1995 Valenzuela local elections
| Candidate | Jose Emmanuel L. Carlos | Santiago de Guzman |
| Party | Lakas | NPC |
| Popular vote | 62,555 | 43,140 |
| Percentage | 59.18 | 40.82 |
| Mayor before election Santiago de Guzman NPC | Elected mayor Jose Emmanuel L. Carlos Lakas |

= 1995 Valenzuela local elections =

1995 local elections in Valenzuela, Metro Manila, Philippines

Local elections were held in Valenzuela, Metro Manila, on May 8, 1995, as part of the 1995 Philippine general election. The nationwide election covered all local offices, the entire House of Representatives, and half of the Senate.

Valenzuela was a municipality at the time of the election; the law converting it into a highly urbanized city was approved in 1998. Voters elected a mayor, a vice mayor, and twelve members of the municipal council. They also voted for the representative of Valenzuela's lone congressional district. Former vice mayor Jose Emmanuel L. Carlos, commonly known as "Bobbit", of Lakas–NUCD defeated incumbent mayor Santiago de Guzman of the Nationalist People's Coalition (NPC). Carlos's running mate, Evelyn "Jing" Hernandez, was elected vice mayor, while incumbent representative Antonio Serapio was reelected.

==Electoral system==
The municipal mayor and vice mayor were elected separately at large by plurality vote, as provided by the Local Government Code of 1991. Under Republic Act No. 7887, Metro Manila municipalities had twelve councilors and were divided into two council districts for representation in the municipal council.

==Results==
The municipal board of canvassers based its proclamation on the completed official tabulation from more than 1,000 precincts. The tables give the candidate vote totals reported in the contemporary account; it did not report blank or invalid ballots.

===Mayor===

Carlos defeated de Guzman by 19,415 votes.

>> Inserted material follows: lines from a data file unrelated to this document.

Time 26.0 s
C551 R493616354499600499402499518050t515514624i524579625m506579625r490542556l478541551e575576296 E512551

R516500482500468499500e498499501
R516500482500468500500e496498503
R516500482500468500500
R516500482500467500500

1995 Valenzuela mayoral election
| Candidate |  | Party | Votes | % |
|  | Jose Emmanuel L. Carlos | Lakas–NUCD–UMDP | 62,555 | 59.18 |
|  | Santiago de Guzman (incumbent) | Nationalist People's Coalition | 43,140 | 40.82 |
| Total |  |  | 105,695 | 100.00 |
|  | Lakas–NUCD–UMDP gain from Nationalist People's Coalition |  |  |  |
Source: Commission on Elections

===Vice mayor===

Hernandez defeated de Guzman's running mate, Rita Santiago-Lazar, by 13,585 votes.

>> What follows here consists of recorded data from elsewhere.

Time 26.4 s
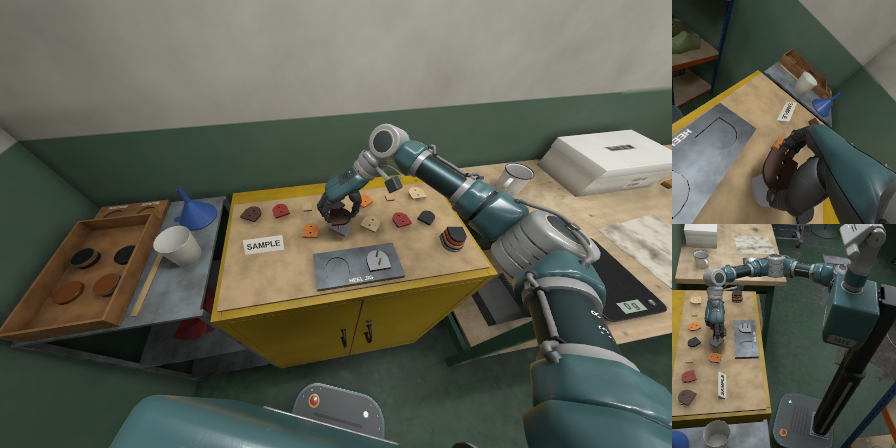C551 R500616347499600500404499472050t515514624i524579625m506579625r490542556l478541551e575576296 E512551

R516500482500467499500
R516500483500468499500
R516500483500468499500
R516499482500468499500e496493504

1995 Valenzuela vice mayoral election
| Candidate |  | Party | Votes | % |
|  | Evelyn "Jing" Hernandez | Lakas–NUCD–UMDP | 58,708 | 56.54 |
|  | Rita Santiago-Lazar | Nationalist People's Coalition | 45,123 | 43.46 |
| Total |  |  | 103,831 | 100.00 |
|  | Lakas–NUCD–UMDP hold |  |  |  |
Source: Commission on Elections

===House of Representatives===
Valenzuela formed a single congressional district in 1995. Serapio was reelected over his nearest rival, Eddie Franco.

1995 Valenzuela Lone District Representative election
| Candidate |  | Party | Votes | % |
|  | Antonio Serapio (incumbent) | Nationalist People's Coalition | 55,126 | 67.03 |
|  | Eduardo "Eddie" Franco | Lakas–NUCD–UMDP | 17,129 | 20.83 |
|  | Melencio Cea | Nacionalista Party | 9,989 | 12.15 |
| Total |  |  | 82,244 | 100.00 |
|  | Nationalist People's Coalition hold |  |  |  |
Source: Commission on Elections

===Municipal council===
The municipal board of canvassers proclaimed twelve winning councilors from Valenzuela's two council districts.

==Aftermath==
The board of canvassers, headed by acting election registrar Adriano Abesamis, proclaimed Carlos, Hernandez, Serapio, and the twelve councilors at the municipal hall following the completion of the canvass. Carlos succeeded de Guzman as mayor, and Hernandez succeeded Carlos as vice mayor.